Furthermore, a first pawl 227 and a second pawl 228 are provided on the protrusion 226 of the notched gear plate 220 and the end of the arcuate gear 225, respectively, and are biased clockwise by an elastic member (not shown). The claws 227 and 228 are provided with the cam member 230.
It occupies a position where it engages with a ratchet wheel 232 formed on the peripheral surface of.

According to such a configuration, the electromagnetic drive device 200
The swing motion of the first movable coil member (not shown) due to pulsed energization is transmitted to the notched gear plate 220 via the swing pin 20, but due to the forward movement of the pin 20 in the clockwise direction. Said first claw 2
27 acts, and the second pawl 228 acts by the counterclockwise return movement, so the cam member 230 is moved twice by one pulse energization, which is extremely efficient. Photography lens 241
Furthermore, the cam member 230 rotates in the same direction and returns to the initial position by pulse energization again after photographing, so it has the same advantages as the previous example, such as not requiring a reset mechanism. We are prepared.

〔Effect of the invention〕

According to the present invention, it is possible to more accurately adjust the distance of the photographing lens to the subject, and it is possible to provide an extremely useful autofocus camera that does not require an operation to reset the focusing device to its initial position. .
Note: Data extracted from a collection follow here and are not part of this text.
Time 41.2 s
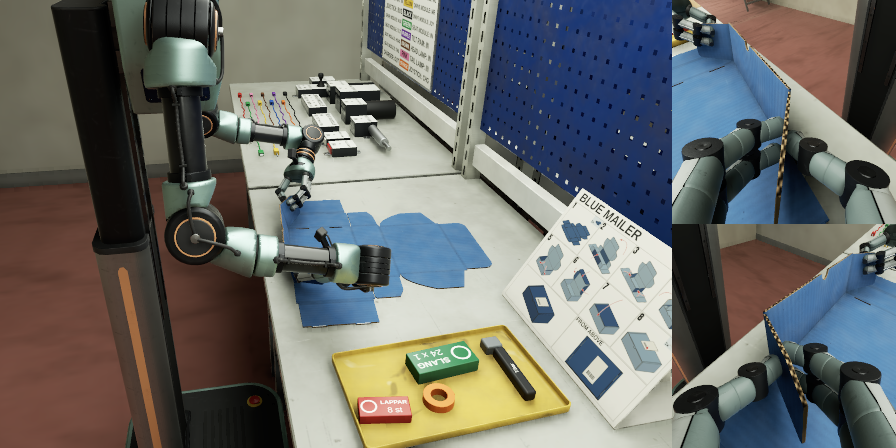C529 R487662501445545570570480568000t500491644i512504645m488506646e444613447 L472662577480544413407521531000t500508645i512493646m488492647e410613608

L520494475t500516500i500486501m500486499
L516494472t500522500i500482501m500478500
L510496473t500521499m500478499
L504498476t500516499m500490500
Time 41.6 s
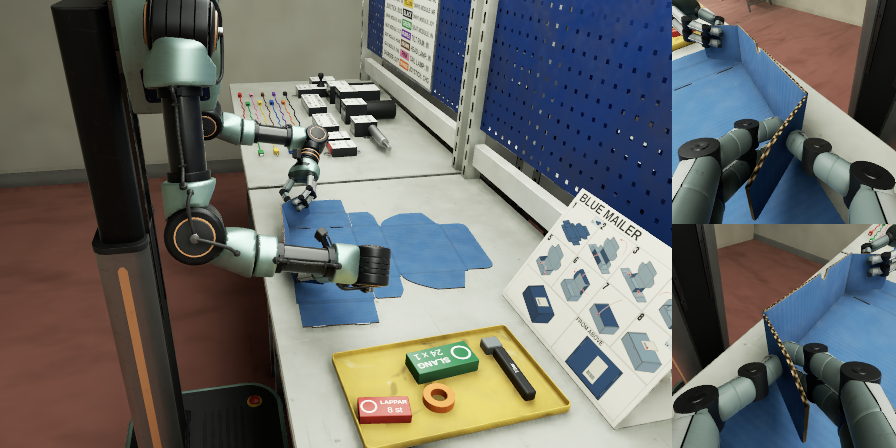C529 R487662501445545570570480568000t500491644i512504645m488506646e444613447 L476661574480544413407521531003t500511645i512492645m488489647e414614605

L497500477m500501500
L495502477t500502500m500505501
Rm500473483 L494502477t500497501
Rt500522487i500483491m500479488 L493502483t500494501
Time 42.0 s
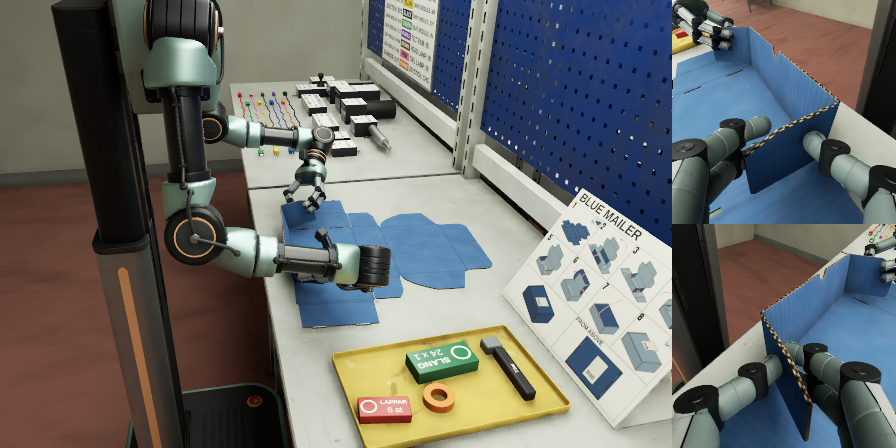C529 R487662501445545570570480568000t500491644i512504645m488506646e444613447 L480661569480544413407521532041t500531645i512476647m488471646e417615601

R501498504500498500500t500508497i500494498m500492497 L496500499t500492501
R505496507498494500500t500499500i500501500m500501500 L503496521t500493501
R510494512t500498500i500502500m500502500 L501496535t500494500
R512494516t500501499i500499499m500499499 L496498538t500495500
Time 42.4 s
[Brief explanation of drawings]

1 and 6 are exploded perspective views of the focusing device in the autofocus camera of the present invention. 2 to 4 are plan, cross-sectional, and perspective views of the electromagnetic drive device used in the camera. FIG. 5 is a time chart of the focusing device shown in FIG. 1. 100,200...electromagnetic drive device, 110,2
10... Lens drive base plate, 116... Arc-shaped member,
117, 124, 227, 228...nail, 12
0,230...Cam member, 122...Step cam, 1
25...Protrusion, 126...Switch, 130,2
40... Lens frame, 132, 242... Pin, 1
33, 241... Photographing lens, 140... Lens drive tube, 150... Presser metal fitting, 170... Drive motor.

Claims (1)

[Claims] 1. An electromagnetic coil member including a movable coil member for controlling the driving of the photographing lens, which swings back and forth around the optical axis by pulse energization from a control circuit corresponding to the detection distance as the distance measuring means operates. a lens driving base plate having a driving device, a body having a plurality of straight grooves parallel to the optical axis, and a base integral with the body, and attached to the electromagnetic driving device via the base; a notched gear plate rotatably provided on the outer periphery of the body of the lens drive base plate; the notched gear plate has an engaging portion that engages with a pin provided on the movable coil member; and a first claw biased in one direction; an arcuate gear plate supported by the base of the lens drive base plate and having a gear portion on a part of its circumferential surface and a second claw biased in one direction; and the reciprocating rocking of the movable coil member. When the notched gear plate is swung, the gear portion on the notched gear plate and the gear portion on the arcuate gear plate are reversed so that the arcuate gear plate is swung in a direction opposite to the direction of the notched gear plate. a gear provided between the two so as to rotate in the direction; a barrel rotatably fitted to the outer periphery of the barrel of the lens drive base plate and having a cam portion corresponding to a detection distance; a lens position control cam member having a pawl and a ratchet wheel with which the second pawl engages, and a plurality of pins on the outer periphery that engage with linear grooves on the lens drive base plate; and a lens frame that is slidably fitted to the inside of the lens position control cam member, and when the movable coil member swings back and forth, the movable coil member is moved through the first pawl and the second pawl, An autofocus camera characterized in that the lens position control cam is configured to continuously rotate in one direction.